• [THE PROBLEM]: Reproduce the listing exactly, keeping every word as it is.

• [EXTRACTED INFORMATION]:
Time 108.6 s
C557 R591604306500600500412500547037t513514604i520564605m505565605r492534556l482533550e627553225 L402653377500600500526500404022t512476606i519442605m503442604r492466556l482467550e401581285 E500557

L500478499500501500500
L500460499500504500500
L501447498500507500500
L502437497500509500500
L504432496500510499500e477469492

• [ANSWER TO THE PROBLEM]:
Time 108.6 s
C557 R591604306500600500412500547037t513514604i520564605m505565605r492534556l482533550e627553225 L402653377500600500526500404022t512476606i519442605m503442604r492466556l482467550e401581285 E500557

L500478499500501500500
L500460499500504500500
L501447498500507500500
L502437497500509500500
L504432496500510499500e477469492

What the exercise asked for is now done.